Lower-price drugs would hit the market faster under a bipartisan bill awaiting a vote in the Senate, according to a score released Wednesday by the Congressional Budget Office and the Joint Committee on Taxation.
“CBO expects that the bill’s provisions would allow generic drugs … to enter the market earlier, on average, than they would under current law,” authors of the report concluded.
The legislation, known as the CREATES Act, passed the Senate Judiciary Committee in June but hasn’t yet been scheduled for a vote on the floor. CBO estimates that it would reduce spending by $3.3 billion from 2019 to 2028, mostly through the Medicare and Medicaid programs spending less on prescription drugs.
The bill goes after a practice brand-name drugmakers use to block generic companies from making cheaper copies. Food and Drug Administration Commissioner Scott Gottlieb has accused drugmakers of “gaming” the system through the process, and his agency has aimed to clarify rules to rein in the practice.
To make cheaper medicines, generic drugmakers need thousands of copies of the brand-name product to run tests against their own version to gain FDA approval. Certain brand-name drugmakers, however, deny the request for the samples, pointing to safety programs that are designed to protect consumers.
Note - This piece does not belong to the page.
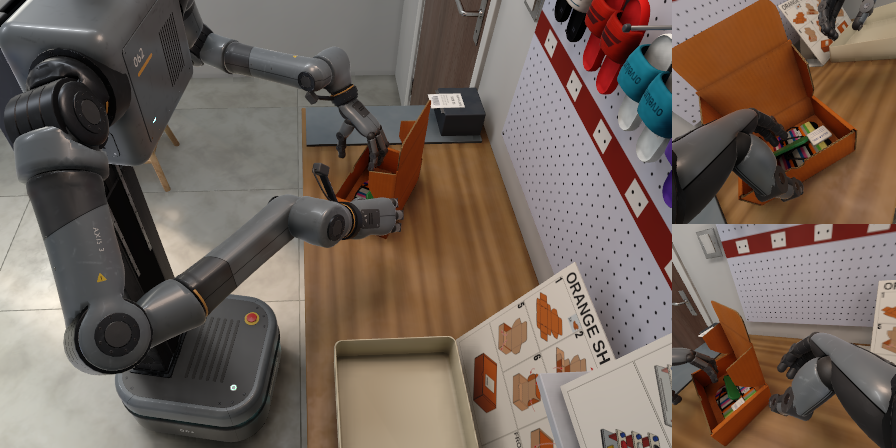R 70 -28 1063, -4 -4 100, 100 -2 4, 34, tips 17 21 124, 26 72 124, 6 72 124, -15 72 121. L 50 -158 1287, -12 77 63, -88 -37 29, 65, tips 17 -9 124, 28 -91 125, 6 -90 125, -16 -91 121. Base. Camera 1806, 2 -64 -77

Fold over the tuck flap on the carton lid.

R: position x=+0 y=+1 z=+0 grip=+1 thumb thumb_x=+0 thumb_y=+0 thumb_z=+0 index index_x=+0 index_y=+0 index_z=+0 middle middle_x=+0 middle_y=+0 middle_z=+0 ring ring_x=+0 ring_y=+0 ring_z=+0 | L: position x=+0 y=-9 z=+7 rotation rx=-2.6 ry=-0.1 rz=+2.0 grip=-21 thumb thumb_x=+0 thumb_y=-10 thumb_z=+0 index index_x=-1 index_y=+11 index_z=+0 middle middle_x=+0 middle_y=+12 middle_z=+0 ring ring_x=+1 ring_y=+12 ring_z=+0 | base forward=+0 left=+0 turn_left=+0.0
The programs, which specify how drugs can be distributed, are known as the FDA’s Risk Evaluation and Mitigation Strategy, or REMS. They are required by government regulators for drugs that can be dangerous.
When generic drugs are delayed from getting to market, brand-name companies can continue selling drugs at a higher price.
The bill would make it easier for manufacturers of generics to sue when brand manufacturers don’t turn over samples. Critics have said that the bill would mostly help lawyers, not consumers.